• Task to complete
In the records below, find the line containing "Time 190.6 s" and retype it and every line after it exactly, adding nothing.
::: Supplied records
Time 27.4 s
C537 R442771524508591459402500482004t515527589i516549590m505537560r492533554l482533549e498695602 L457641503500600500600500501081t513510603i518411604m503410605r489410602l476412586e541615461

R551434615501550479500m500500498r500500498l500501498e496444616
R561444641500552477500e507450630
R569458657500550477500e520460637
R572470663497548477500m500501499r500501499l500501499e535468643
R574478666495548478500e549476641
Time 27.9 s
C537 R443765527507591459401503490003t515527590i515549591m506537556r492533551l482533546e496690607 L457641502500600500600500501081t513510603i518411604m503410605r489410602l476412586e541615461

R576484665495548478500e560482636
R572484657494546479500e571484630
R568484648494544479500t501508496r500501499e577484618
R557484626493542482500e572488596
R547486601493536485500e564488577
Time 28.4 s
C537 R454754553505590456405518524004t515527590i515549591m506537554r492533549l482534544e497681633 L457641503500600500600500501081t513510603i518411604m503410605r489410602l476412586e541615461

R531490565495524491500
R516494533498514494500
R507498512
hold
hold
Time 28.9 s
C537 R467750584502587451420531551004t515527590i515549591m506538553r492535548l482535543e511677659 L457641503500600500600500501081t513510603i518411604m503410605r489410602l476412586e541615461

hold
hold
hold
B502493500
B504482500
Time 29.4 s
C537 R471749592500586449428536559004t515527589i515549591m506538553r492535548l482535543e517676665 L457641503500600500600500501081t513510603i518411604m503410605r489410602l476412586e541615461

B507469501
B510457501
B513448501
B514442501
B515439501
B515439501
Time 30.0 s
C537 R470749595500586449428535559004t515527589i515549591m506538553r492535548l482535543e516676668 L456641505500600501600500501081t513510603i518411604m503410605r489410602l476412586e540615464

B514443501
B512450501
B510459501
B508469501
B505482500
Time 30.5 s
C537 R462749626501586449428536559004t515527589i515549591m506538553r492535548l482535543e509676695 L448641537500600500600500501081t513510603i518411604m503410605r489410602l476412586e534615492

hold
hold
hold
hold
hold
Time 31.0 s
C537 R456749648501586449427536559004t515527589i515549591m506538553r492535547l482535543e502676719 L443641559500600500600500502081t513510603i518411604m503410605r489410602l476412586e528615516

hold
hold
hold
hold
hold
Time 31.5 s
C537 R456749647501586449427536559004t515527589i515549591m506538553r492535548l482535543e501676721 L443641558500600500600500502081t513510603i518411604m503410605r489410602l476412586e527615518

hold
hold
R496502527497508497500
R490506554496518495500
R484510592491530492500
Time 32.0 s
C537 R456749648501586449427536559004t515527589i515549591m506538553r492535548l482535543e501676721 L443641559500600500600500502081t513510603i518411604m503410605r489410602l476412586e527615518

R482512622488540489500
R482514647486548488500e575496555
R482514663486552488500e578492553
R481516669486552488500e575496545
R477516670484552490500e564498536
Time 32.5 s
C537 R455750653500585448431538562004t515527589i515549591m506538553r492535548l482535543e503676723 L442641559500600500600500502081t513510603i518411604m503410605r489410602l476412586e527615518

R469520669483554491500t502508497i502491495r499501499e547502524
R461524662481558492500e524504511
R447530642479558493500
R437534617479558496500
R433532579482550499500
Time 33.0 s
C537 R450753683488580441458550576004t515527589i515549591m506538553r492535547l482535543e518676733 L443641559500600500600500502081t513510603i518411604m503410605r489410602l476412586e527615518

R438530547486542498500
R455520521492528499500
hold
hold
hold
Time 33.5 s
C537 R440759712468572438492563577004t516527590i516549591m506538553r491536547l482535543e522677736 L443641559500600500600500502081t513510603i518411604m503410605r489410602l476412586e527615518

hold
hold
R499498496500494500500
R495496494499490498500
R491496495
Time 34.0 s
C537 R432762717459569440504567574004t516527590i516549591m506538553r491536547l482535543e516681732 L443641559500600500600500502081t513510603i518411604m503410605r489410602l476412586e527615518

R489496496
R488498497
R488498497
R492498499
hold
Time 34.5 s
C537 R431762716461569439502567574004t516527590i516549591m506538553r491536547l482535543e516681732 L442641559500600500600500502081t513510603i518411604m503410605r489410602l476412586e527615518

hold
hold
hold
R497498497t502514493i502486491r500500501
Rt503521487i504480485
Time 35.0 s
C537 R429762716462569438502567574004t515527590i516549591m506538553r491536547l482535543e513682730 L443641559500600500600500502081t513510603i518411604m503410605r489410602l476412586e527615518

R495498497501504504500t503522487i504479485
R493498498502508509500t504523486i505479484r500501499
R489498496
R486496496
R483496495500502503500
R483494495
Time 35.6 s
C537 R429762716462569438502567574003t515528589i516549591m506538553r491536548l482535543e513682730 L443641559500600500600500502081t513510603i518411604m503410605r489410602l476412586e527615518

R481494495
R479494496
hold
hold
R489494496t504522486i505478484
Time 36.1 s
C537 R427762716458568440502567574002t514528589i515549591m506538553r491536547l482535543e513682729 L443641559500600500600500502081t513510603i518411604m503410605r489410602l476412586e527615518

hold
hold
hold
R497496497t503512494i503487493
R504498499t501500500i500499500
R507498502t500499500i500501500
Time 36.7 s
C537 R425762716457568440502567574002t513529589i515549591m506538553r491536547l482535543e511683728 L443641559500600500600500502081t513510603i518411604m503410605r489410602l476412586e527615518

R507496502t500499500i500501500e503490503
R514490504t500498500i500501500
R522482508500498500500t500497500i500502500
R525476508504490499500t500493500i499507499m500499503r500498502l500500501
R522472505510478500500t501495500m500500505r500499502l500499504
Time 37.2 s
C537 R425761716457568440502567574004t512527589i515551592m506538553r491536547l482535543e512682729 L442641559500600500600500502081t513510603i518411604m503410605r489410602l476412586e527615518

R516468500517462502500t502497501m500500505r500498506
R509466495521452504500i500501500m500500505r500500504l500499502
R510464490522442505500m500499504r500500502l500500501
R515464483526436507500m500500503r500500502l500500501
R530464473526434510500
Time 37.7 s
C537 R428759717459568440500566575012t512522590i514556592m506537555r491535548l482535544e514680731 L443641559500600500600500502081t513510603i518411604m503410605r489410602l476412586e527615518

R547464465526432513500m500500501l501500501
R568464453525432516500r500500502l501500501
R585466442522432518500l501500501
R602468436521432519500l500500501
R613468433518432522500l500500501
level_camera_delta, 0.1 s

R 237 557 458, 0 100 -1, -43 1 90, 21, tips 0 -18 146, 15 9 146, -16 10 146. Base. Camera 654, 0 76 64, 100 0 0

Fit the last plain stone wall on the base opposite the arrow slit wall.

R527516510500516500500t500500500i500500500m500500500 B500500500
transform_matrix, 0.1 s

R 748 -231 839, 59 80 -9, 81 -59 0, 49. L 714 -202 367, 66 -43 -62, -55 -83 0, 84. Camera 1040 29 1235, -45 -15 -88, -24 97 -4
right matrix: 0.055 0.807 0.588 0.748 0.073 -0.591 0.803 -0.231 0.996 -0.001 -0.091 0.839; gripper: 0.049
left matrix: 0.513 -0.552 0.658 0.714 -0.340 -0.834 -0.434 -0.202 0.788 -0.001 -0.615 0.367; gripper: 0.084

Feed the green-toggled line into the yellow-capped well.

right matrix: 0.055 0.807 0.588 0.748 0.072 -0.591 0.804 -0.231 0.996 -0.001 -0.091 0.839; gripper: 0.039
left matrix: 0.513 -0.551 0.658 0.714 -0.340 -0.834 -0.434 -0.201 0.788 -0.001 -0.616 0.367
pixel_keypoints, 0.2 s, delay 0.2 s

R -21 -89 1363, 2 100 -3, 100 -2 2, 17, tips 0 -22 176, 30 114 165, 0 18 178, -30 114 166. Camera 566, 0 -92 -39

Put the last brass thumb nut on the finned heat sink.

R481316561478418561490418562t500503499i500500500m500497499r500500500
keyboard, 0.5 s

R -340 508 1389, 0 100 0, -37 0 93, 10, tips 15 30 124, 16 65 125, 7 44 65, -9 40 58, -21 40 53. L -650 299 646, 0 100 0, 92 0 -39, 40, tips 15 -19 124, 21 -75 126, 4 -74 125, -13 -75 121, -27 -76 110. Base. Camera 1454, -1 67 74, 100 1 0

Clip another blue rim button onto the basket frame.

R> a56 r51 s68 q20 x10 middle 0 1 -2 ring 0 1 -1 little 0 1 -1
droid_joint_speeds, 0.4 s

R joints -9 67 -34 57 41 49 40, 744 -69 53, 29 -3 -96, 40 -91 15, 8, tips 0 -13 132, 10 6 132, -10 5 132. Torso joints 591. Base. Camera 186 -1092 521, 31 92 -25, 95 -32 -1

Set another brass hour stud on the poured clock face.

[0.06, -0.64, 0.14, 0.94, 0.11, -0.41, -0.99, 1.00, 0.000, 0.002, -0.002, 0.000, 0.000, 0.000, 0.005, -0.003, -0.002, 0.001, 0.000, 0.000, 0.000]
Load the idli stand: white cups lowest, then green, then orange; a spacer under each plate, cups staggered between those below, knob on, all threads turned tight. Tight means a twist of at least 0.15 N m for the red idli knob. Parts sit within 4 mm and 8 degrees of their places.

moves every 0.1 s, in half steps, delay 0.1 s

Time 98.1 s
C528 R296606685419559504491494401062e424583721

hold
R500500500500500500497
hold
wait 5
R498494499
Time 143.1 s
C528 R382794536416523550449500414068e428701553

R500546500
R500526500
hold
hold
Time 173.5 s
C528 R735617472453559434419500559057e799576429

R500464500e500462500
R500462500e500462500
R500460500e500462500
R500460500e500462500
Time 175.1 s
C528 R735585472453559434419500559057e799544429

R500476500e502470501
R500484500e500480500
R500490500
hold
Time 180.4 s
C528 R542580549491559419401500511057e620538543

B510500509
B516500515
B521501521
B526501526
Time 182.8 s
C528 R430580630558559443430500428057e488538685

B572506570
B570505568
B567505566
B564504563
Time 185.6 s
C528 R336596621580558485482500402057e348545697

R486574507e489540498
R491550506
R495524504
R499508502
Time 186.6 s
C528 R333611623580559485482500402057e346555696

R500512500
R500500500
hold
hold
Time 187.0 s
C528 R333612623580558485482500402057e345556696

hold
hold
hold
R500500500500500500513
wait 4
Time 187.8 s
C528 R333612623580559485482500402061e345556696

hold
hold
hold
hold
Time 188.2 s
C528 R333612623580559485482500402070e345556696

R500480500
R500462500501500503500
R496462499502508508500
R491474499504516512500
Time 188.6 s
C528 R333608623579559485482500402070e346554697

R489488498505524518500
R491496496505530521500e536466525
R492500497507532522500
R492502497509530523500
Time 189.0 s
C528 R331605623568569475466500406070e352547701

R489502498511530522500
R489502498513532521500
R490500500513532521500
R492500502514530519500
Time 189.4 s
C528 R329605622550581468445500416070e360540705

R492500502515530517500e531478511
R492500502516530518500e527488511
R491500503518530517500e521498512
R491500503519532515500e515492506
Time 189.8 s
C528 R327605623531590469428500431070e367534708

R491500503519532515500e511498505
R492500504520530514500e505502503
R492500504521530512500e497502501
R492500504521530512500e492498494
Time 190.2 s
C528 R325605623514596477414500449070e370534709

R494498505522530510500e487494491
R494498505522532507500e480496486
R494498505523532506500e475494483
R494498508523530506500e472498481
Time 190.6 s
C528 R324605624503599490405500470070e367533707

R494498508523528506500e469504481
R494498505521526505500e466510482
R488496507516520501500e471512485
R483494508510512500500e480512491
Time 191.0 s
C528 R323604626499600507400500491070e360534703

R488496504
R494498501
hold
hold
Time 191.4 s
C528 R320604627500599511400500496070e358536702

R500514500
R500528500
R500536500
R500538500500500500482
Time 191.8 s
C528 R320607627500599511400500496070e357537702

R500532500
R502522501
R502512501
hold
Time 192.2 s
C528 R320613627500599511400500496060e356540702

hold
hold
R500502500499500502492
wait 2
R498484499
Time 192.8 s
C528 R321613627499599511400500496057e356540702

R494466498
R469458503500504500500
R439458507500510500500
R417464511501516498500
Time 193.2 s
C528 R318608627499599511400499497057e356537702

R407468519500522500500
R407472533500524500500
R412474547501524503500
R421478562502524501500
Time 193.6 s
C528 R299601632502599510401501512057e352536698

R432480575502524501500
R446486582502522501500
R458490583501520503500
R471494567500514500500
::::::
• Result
Time 190.6 s
C528 R324605624503599490405500470070e367533707

R494498508523528506500e469504481
R494498505521526505500e466510482
R488496507516520501500e471512485
R483494508510512500500e480512491
Time 191.0 s
C528 R323604626499600507400500491070e360534703

R488496504
R494498501
hold
hold
Time 191.4 s
C528 R320604627500599511400500496070e358536702

R500514500
R500528500
R500536500
R500538500500500500482
Time 191.8 s
C528 R320607627500599511400500496070e357537702

R500532500
R502522501
R502512501
hold
Time 192.2 s
C528 R320613627500599511400500496060e356540702

hold
hold
R500502500499500502492
wait 2
R498484499
Time 192.8 s
C528 R321613627499599511400500496057e356540702

R494466498
R469458503500504500500
R439458507500510500500
R417464511501516498500
Time 193.2 s
C528 R318608627499599511400499497057e356537702

R407468519500522500500
R407472533500524500500
R412474547501524503500
R421478562502524501500
Time 193.6 s
C528 R299601632502599510401501512057e352536698

R432480575502524501500
R446486582502522501500
R458490583501520503500
R471494567500514500500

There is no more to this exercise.